Whether on business or pleasure, chances are excellent that you are carrying a camera – perhaps stand-alone or integrated into a cellular phone, iPad or GPS. But what will you do with all those images you capture during your adventures? You could email them, post them on Facebook or flickr, or just let them accumulate on your hard drive.
Deb Whitman has an alternative. A way to make those photos magically appear on the screens of close friends and relatives who want to enjoy your pictures again and again. Instead of them searching for your latest, you decide which pictures will automatically be displayed on their onscreen photo frame. And regardless of whether this idea appeals to you, Photo Mambo (the name of her new company and service: www.photomambo.com) and Whitman embody two useful aspects of entrepreneurship.

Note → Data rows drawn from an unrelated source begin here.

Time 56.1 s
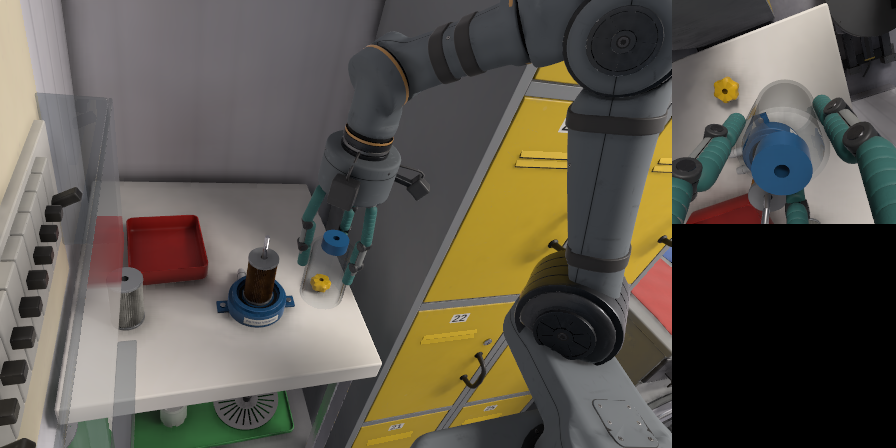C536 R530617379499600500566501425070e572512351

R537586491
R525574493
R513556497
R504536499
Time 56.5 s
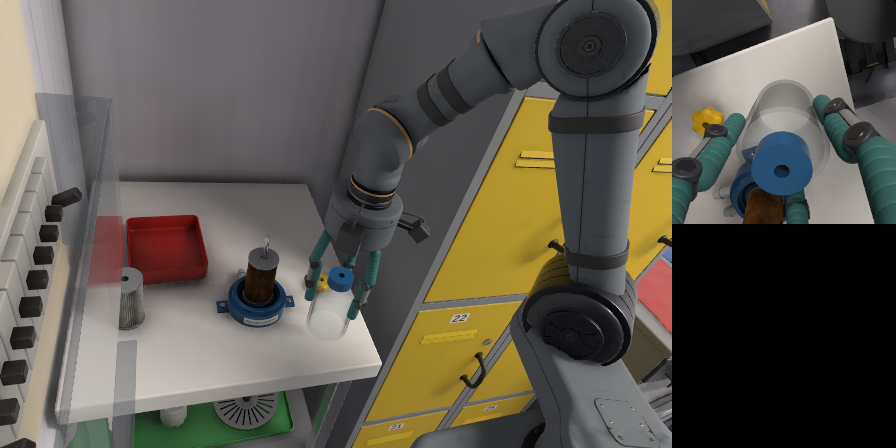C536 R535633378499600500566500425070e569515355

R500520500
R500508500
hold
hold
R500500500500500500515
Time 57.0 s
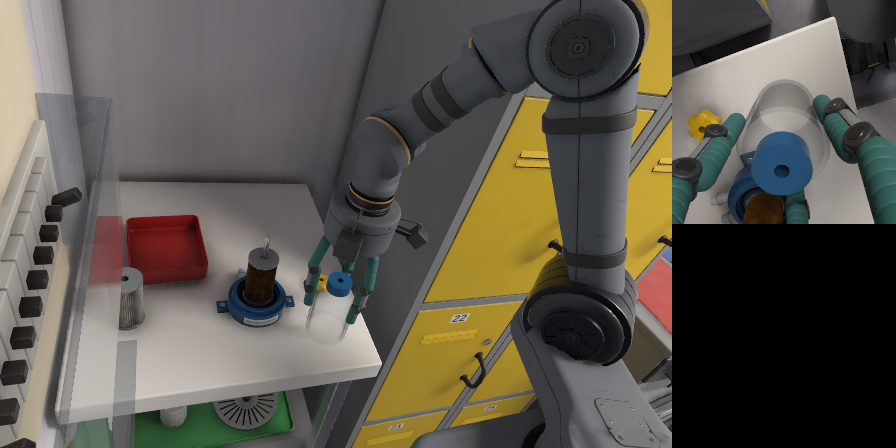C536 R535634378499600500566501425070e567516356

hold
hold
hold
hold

The first is where ideas come from. Though entrepreneurship lore celebrates the “aha moment” (generally occurs in the shower – hopefully without a camera), the story of Photo Mambo is less picture perfect, but more consistent with how most new ventures come to be. Before appointing herself founder and CEO of Photo Mambo, Whitman worked at Adobe with responsibility for digital imaging software such as Photoshop. Rewind further and she worked with digital media presentation at Microsoft. Her experience with consumer software goes back to the 1980s when she was responsible for marketing the personal finance package Quicken, at Intuit. So the idea for Photo Mambo represents a combination of work experience, and the personal wants of a mother who was born in the Midwest region of the United States and wants to share her daughter’s photographs with non-technical family members halfway across the country.

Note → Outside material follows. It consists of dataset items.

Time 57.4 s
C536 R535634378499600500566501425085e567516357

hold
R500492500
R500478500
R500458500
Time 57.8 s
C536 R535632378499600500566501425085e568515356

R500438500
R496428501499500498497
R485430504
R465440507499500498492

The second is where action comes from. Though consistent with the work and personal aspects that compose Whitman, the idea behind Photo Mambo is sufficiently obvious enough that it could have occurred to any of us. The technology necessary to implement Photo Mambo is readily available. So what separates her from the rest of us who are wondering why we didn’t do it? The answer comes from the same place as the idea. Her means. Every person is a unique collection of the things they know, the people they know and the things they have. Those inputs can offer the basis for an entrepreneurial idea. But they also offer a place to start taking action. Because Whitman has worked in software, she already knows that the idea is feasible and what level of effort it would take to create it. Because she knows people who understand digital photography, it is easy for her to find advice and collaborators. And so instead of waiting for those people to magically show up, pursuing lengthy education on the topic, or hoping for $10 million in venture funding, she can get up in the morning and start taking action. Which is really what makes her an entrepreneur.
The very first release of Photo Mambo just became available. Like any entrepreneurial idea, it may start out a huge hit, or more likely, provide the foundation for changes, adaptations and iterations that ultimately become a meaningful business. But in order to get the customer, partner and developer reactions that can evolve it into a successful business, the idea has to be put into action. What idea have you had today?